Strengths and limitations
The strengths of the current study include the cluster-RCT design and the high response and retention rates. Considering overall diet through the dietary pattern approach is an additional advantage, as compared to the traditional single-food group approach, which does not account for colinearity among all dietary components . Despite subjective choices inherent to factor analysis, Newby and colleagues reported in their review that reproducibility has been observed between most studies which have identified patterns in adults . This consistency over national and international studies was confirmed for the InFANT study, as previously described . Some limitations of the study need to be acknowledged. First, we acknowledge that the differences between the mean change scores of each treatment arm observed for the "High-energy snack and processed foods" and the "High-fat foods" patterns are small, although statistically significant. This is likely to come from the low dose prevention intervention, as well as the challenge it is to influence maternal behaviors.
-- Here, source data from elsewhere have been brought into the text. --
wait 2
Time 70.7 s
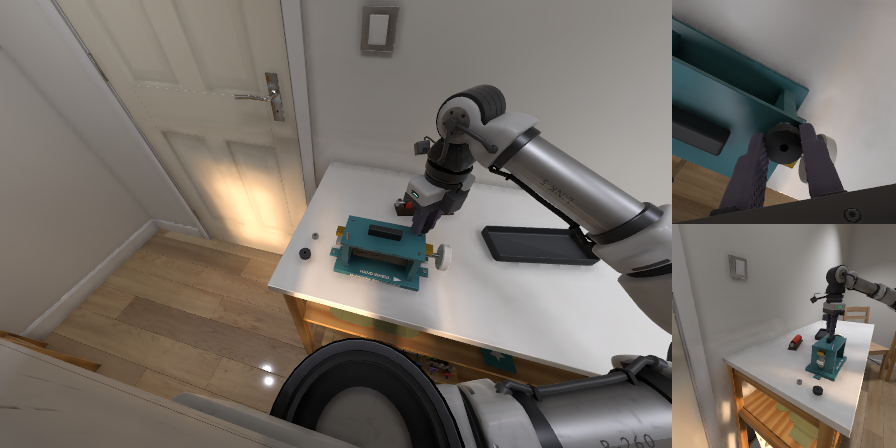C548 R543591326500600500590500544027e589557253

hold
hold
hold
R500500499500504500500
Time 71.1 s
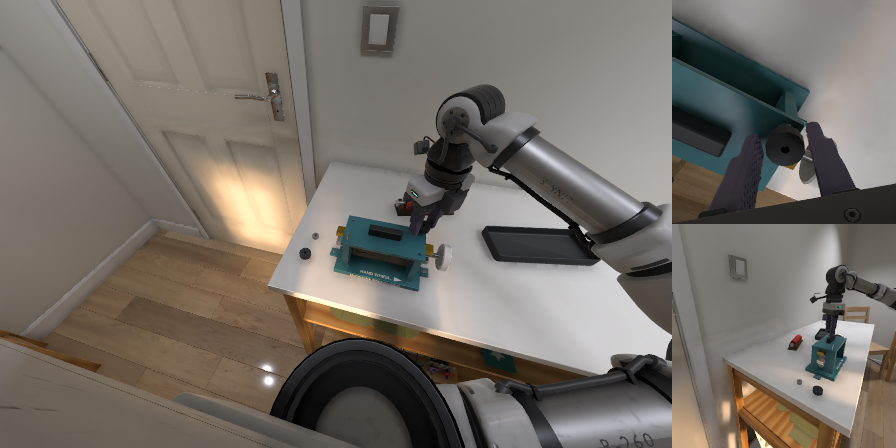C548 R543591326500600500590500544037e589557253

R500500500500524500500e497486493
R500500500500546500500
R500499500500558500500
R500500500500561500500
Nonetheless, small changes in multiple health-related behaviors, if sustained (and thus accumulated) over the life course, are likely to favorably impact on maternal energy balance. Second, although all socio-economic positions were represented in this study, university educated women are over represented, with 54.2% reporting high education level (university degree or higher). In addition, participants in this study were older than the average age of first-time mothers in Victoria (32.3 years compared to 29.1 years) . These characteristics may have implications for generalisibility. However, they may be partially explained by the inclusion of only urban Melbourne residents in the trial, who are likely to differ from the broader Victorian population. Another limitation of the study is the number of mothers excluded from the analyses at post-intervention (34%), mainly due to missing data regarding the main outcomes (123 mothers out of the total 185 excluded from the analyses). Mothers excluded from the analyses did not differ significantly from the included mothers in terms of socio-demographic characteristics. However, less statistical power was available to assess the effects of the intervention.